Actually I was worng whn I mentioned integration was needed for friction, I was getting friction and air resistance confused. :rolleyes:

For friction you'd need to know the weight of the cars, however once you know that you also have to know what way the cars are traveling. This could be hard as a car traveling right initially but accelerating to the left would eventually stop and start traveling left whereupon the direction friction acts would change.

All in all, a very messy problem.
Posted on 2002-02-10 11:26:26 by Eóin
for firction of course you need to know the weight of the cars ,
but i more focus on crashes than firction .

my equations are correct here is a little explantion ( but i'm sure you know this allready)
Posted on 2002-02-11 12:19:04 by eko
Tensor Analysis is more of a theoretical tool used for physics problems with multiple unknowns in multiple dimensions - popularized by Einsteins general theory.
Posted on 2002-02-11 12:42:42 by bitRAKE
If I recall correctly, invented by Berhard Rienmann, and used by Maxwell's (theory of light) even before the great Albert ;)

Physics rule :)

Greets,
Mav
Posted on 2002-02-11 16:36:22 by Maverick
Thanks bitRAKE and Maverick, at least we don't need it for any of these problems.
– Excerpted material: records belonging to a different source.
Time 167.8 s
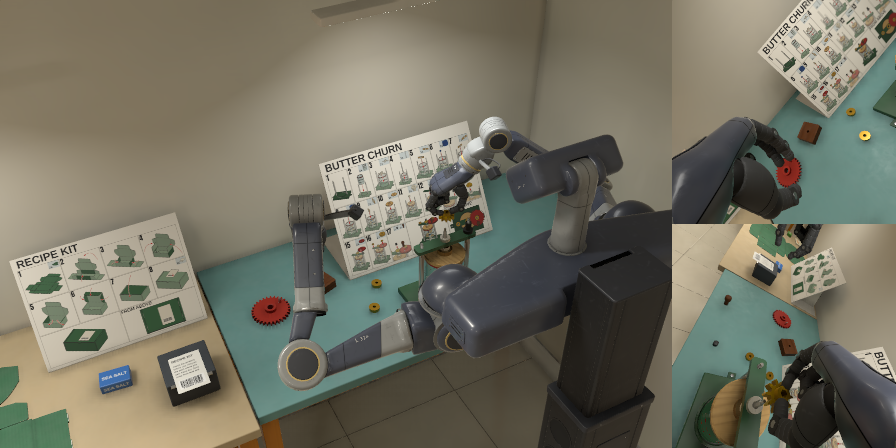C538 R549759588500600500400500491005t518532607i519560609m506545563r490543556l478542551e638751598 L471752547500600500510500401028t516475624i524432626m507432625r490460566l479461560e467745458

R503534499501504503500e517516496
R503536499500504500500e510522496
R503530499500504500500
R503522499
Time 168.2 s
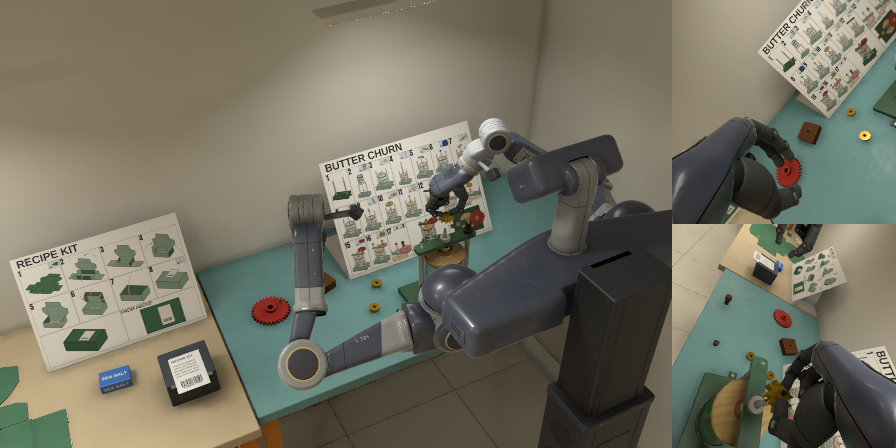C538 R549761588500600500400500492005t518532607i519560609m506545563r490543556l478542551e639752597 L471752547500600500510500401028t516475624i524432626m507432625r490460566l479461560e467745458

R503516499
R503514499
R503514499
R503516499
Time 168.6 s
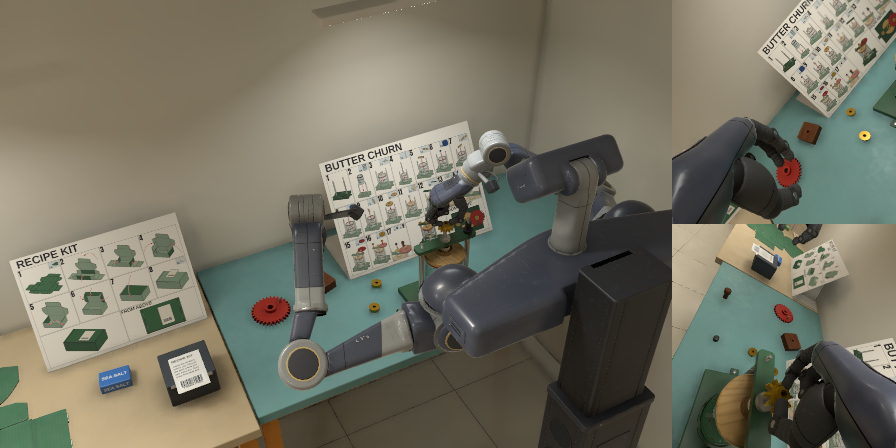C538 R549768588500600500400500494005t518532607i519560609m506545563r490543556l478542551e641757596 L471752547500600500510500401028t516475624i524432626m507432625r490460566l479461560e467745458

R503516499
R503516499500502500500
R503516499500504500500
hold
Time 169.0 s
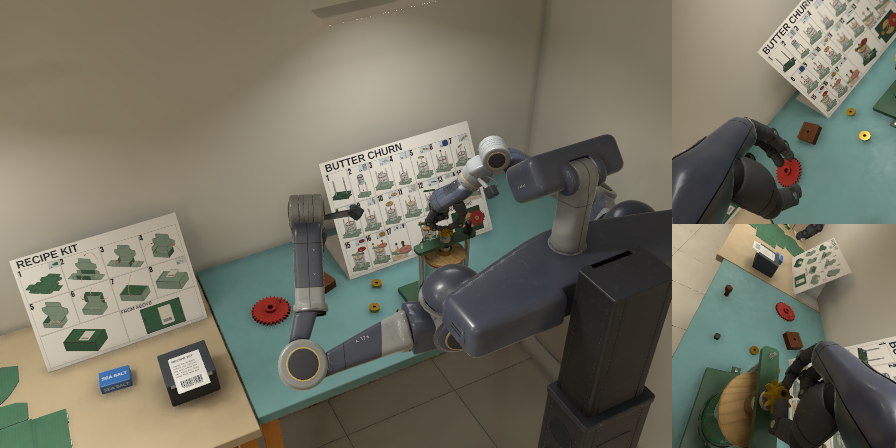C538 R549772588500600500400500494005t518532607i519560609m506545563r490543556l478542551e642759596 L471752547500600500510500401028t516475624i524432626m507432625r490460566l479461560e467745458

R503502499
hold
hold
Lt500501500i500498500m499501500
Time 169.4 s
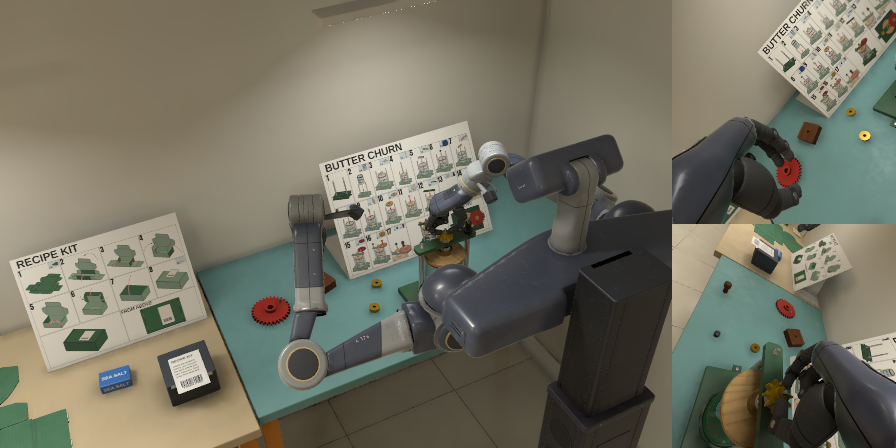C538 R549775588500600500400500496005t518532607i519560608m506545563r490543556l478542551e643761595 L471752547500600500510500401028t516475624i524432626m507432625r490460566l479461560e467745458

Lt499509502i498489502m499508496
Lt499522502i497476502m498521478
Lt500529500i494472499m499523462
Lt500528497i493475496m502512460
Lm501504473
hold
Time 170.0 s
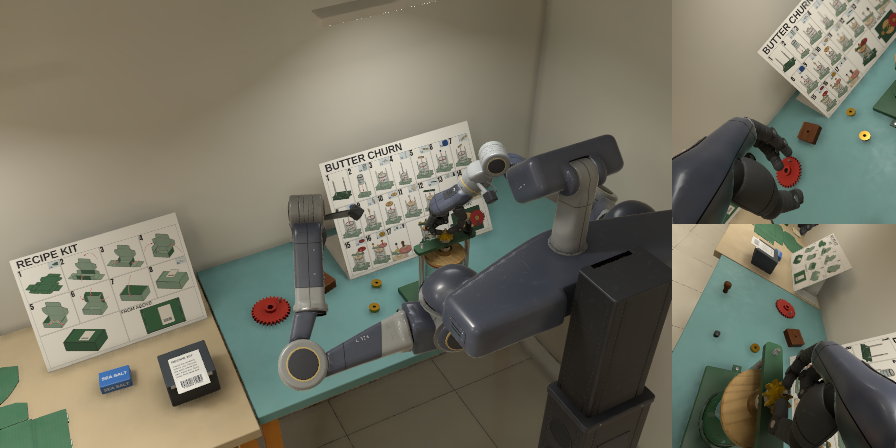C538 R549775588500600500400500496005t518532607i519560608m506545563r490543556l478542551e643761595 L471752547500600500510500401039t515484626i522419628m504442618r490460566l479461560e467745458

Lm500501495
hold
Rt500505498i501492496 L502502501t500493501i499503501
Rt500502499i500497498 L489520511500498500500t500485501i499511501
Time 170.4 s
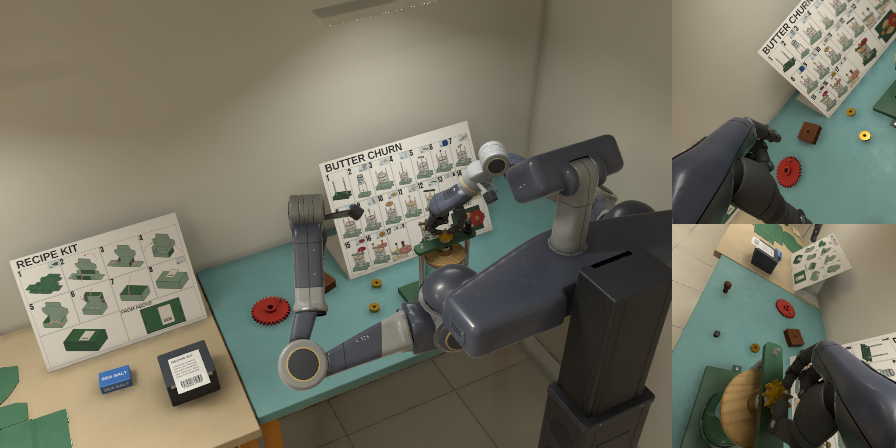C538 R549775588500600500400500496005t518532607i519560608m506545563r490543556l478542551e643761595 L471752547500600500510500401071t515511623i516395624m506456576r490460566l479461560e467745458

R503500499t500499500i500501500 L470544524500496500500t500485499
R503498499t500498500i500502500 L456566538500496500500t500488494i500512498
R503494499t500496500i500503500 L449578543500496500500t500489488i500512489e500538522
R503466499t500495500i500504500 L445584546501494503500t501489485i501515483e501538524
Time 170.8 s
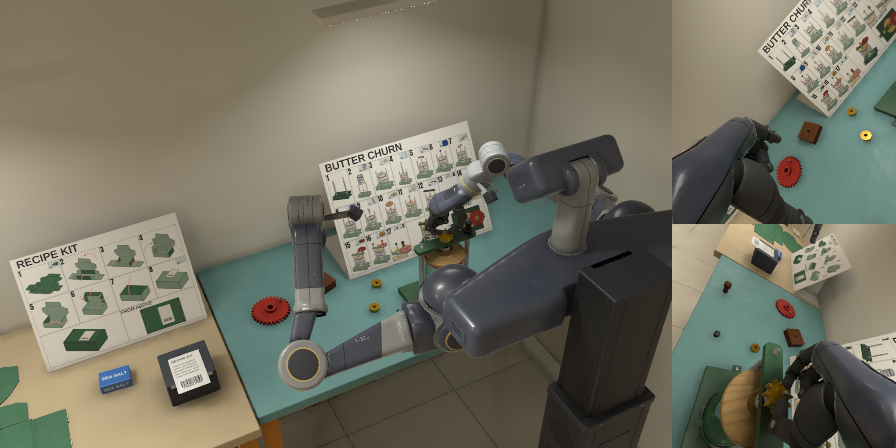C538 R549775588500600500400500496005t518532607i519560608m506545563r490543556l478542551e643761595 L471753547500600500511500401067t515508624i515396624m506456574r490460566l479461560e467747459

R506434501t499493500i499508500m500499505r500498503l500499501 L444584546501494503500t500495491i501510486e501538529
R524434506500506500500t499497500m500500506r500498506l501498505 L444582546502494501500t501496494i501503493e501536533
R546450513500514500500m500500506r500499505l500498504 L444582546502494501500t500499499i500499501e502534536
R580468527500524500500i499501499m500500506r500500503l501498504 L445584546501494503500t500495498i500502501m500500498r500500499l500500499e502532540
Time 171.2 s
eko, I didn't mean to suggest your equation was wrong, and I admit I had mistakenly thought you ment to use the equation with regard to friction. Sorry if I came off a little condesending.

Your idea is actually a good one. I think I'll post it as a propper question. But if you don't mind I'll use balls for the objects instead of cars. After all when cars crash you more so get the idea that they get mangled rather than bounce off each other. :grin:
Posted on 2002-02-12 05:08:48 by Eóin